Лейлор нажал кнопку открывания двери. Отец вошёл осторожно, как будто боялся его разбудить, хотя и знал, что уже разбудил. Помимо странной походки, Лейлора насторожило выражение на его лице: такого он у отца ещё не видел. На его губах подрагивала чуднАя улыбочка, а глаза и щёки были мокрыми, причём слёзы продолжали течь.
— Папуля, ты что? — спросил Лейлор испуганно.
— Ничего, милый, — сказал отец вполголоса, улыбаясь и вытирая щёки. — Прости, что разбудил… Просто я не знаю, как мне быть… Как вообще жить!

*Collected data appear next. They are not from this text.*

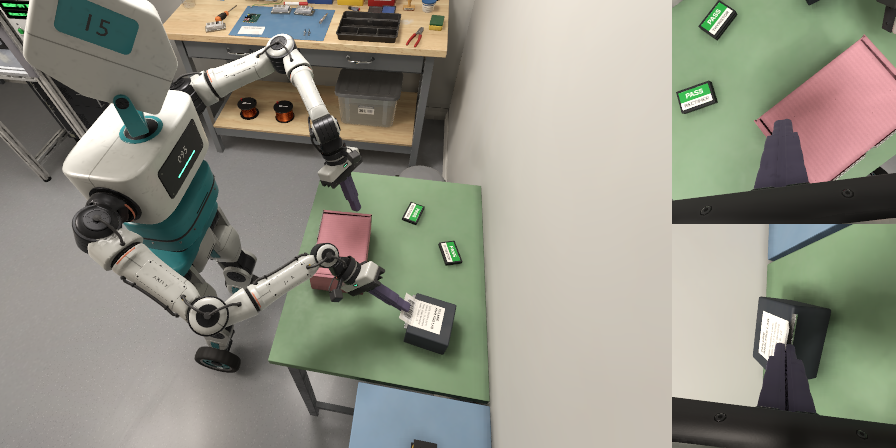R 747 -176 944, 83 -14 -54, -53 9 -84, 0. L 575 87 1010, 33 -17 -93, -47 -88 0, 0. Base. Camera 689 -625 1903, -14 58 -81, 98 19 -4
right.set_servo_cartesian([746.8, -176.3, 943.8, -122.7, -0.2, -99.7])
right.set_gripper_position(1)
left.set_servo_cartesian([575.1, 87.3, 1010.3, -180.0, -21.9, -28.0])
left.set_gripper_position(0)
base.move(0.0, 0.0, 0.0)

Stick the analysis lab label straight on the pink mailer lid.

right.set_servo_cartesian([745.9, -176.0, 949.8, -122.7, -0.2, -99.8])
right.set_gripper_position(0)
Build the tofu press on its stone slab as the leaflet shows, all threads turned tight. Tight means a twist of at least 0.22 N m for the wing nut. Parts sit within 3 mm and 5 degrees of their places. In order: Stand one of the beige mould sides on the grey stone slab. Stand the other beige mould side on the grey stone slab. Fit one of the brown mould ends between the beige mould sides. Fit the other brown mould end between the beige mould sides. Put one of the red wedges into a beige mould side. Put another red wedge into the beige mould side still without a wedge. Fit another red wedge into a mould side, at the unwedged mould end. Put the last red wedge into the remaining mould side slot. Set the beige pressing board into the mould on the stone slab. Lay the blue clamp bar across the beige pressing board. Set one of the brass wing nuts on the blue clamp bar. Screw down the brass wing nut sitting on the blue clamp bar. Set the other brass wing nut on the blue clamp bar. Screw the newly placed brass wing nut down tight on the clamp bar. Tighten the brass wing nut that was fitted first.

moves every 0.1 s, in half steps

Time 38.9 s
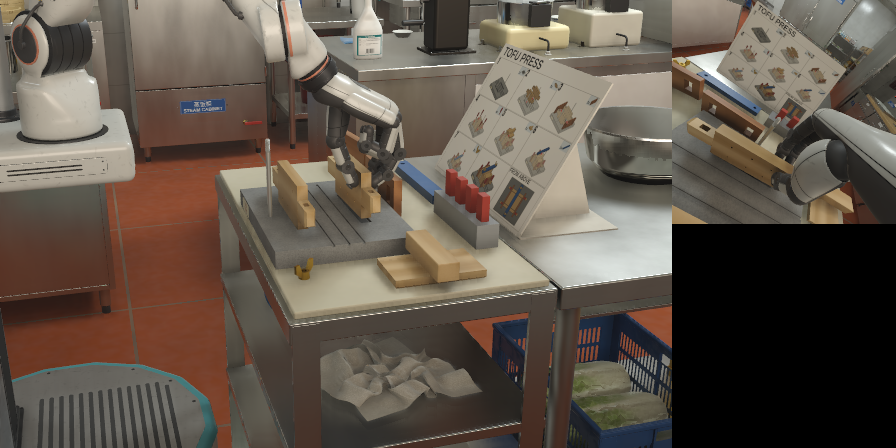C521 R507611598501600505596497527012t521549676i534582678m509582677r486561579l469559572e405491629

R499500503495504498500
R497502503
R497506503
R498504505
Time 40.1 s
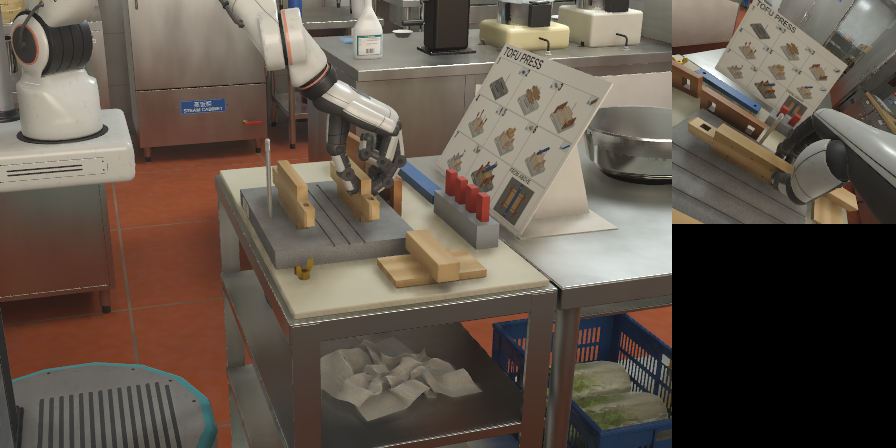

Лейлор, учуяв от отца запах спиртного, нахмурился:
— Папа, ты что, пил?
— Да, посидел немножко в баре, — сознался тот. — Понимаешь, дорогой, какая вещь… Год назад я встретил здесь Рэша, потом мы расстались. Потом началось всё это… Твои встречи с Раданайтом, это наваждение с Эрисом, потом этот кошмар — эти месяцы ожидания у твоей постели… Суд. Всё это было в действительности, но мне это почему-то кажется сном. Весь этот ужасный год я жил как во сне, я делал, говорил, думал не то и не так! Фальшивое небо, фальшивые слова, фальшивые чувства. А сейчас я здесь, я чувствую, что проснулся, и вижу настоящее небо… Но оно уже не нужно мне, не нужно — без Рэша…
Излив на Лейлора этот сумбурный поток всхлипов и слов, произносимых почему-то полушёпотом, отец уткнулся лицом ему в колени и затрясся. Лейлор не знал, что сказать, он просто погладил его по голове и попробовал успокоить:
— Ну, папуль… Не надо. Не плачь, что ты!
— Дома его ждут, — всхлипывал отец, лёжа у Лейлора на коленях. — Любимый человек… Это так восхитительно, когда дома тебя кто-то ждёт! Он заслуживает… Несомненно заслуживает счастья. Пусть не со мной… Но он заслуживает права быть любимым! И я рад за него… Я счастлив, что у него всё хорошо. Вот только я не знаю, что мне теперь делать!
Отец долго плакал, и Лейлору не оставалось ничего, как только гладить его по волосам и успокаивать. Он отвёл отца в его номер и ещё там успокаивал его около часа, пока тот наконец не заснул.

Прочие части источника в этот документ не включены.